ダーラナホースは父の愛

2006年7月3日 11時52分 | カテゴリー: 活動報告

スウェーデンのダーラナ地方を代表する民芸品の木彫りの馬はダーラナホースと呼ばれ、お土産やインテリア用品にそのデザインが人気です。昔、北欧の森の国では伐採の仕事で長い冬を過ごす父親たちが子どもを思って彫ったのが始まりだそうです。赤や青や白をベースに花やリボンが描かれています。森の仕事から帰るお父さんのお土産だったのでしょう。手にした子どもたちの歓声が聞こえるような可愛い美しさです。
 ストックホルムの市庁舎で本物の子馬くらいの大きさのダーラナホースを見つけました。古城の趣きがある玄関ホールの一角で、ほのぼのした感じのカラフルな木彫りの馬が出迎えてくれます。お父さんの愛がいっぱいつまった優しい形に思わず笑みがこぼれます。
 ストックホルムではベビーカーを押している男性にたくさん出会いました。保育園や学校の送迎も父親の役目のようでした。父親の育児が進んでいるので女性の社会進出も進み、出生率も上がっています。日本では、1.25ショックといわれ、さらに出生率が下がり続けています。出産一時金などでお茶をにごすような施策では、女性は子どもを産めません。北欧諸国のように、育児は公的資金でまかなわれ、父親もいっしょに育児を担うのでなければ、産みたくても産めません。

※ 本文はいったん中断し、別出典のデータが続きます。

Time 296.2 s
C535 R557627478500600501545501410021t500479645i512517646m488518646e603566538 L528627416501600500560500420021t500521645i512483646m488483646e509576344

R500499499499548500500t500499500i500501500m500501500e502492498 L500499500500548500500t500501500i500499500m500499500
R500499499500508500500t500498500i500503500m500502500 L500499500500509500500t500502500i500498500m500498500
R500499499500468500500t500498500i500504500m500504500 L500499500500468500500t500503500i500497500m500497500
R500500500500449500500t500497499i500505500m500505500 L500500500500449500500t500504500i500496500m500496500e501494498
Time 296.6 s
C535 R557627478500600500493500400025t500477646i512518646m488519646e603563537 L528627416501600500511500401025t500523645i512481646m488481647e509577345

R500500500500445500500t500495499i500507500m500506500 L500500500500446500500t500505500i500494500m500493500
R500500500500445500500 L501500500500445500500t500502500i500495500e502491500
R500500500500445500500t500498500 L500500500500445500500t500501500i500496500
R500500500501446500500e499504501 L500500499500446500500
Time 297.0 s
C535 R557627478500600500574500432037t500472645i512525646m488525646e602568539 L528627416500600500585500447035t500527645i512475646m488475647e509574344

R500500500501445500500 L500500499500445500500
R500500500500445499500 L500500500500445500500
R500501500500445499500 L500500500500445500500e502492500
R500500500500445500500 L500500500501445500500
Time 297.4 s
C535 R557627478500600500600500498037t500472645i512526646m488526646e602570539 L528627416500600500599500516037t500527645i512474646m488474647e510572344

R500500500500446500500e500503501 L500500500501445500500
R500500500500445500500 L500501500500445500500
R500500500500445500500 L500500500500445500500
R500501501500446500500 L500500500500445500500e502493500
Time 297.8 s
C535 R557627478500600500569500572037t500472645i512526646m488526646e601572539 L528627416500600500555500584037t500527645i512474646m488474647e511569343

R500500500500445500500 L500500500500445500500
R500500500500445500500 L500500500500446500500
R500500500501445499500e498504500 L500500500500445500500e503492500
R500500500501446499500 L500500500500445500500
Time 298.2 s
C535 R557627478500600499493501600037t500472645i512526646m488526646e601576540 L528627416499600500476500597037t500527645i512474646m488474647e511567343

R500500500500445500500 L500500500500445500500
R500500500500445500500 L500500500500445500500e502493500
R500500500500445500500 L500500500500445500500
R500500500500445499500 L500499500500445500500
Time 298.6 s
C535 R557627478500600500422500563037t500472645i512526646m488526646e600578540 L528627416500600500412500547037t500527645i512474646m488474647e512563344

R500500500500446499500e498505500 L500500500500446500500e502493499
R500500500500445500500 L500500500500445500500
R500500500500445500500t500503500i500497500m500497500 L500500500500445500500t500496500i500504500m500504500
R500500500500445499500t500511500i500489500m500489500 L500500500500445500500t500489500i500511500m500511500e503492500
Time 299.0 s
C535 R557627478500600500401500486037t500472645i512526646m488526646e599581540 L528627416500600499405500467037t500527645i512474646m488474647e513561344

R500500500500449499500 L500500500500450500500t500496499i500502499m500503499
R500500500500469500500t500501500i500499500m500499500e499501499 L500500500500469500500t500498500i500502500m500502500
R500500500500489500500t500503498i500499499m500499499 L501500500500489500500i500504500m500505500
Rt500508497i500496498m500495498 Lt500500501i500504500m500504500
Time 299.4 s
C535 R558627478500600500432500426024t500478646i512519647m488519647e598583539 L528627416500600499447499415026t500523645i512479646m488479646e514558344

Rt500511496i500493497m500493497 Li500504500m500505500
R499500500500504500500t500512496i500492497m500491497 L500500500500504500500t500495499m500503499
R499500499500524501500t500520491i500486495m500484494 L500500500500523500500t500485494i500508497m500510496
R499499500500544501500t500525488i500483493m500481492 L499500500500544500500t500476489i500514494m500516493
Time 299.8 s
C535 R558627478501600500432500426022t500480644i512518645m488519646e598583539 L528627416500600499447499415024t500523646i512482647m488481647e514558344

 最近、親殺し、子殺しにいたってしまうような虐待が問題になっています。親子の情愛が育つには、人生のどこかで、特に幼児期に暖かい愛につつまれた経験が不可欠です。無条件に子どもを愛せますか?育てる苦労が愛を育みます。深い森の奥で子どもを思って馬を彫る父親の愛が、時を超え、伝わるからこそ今日でもダーラナホースに人気があるのだと思います。現代の父親はどうやって子どもへの愛を表現しているでしょうか?それぞれのダーラナホースを彫っているでしょうか? 6月18日は父の日とか。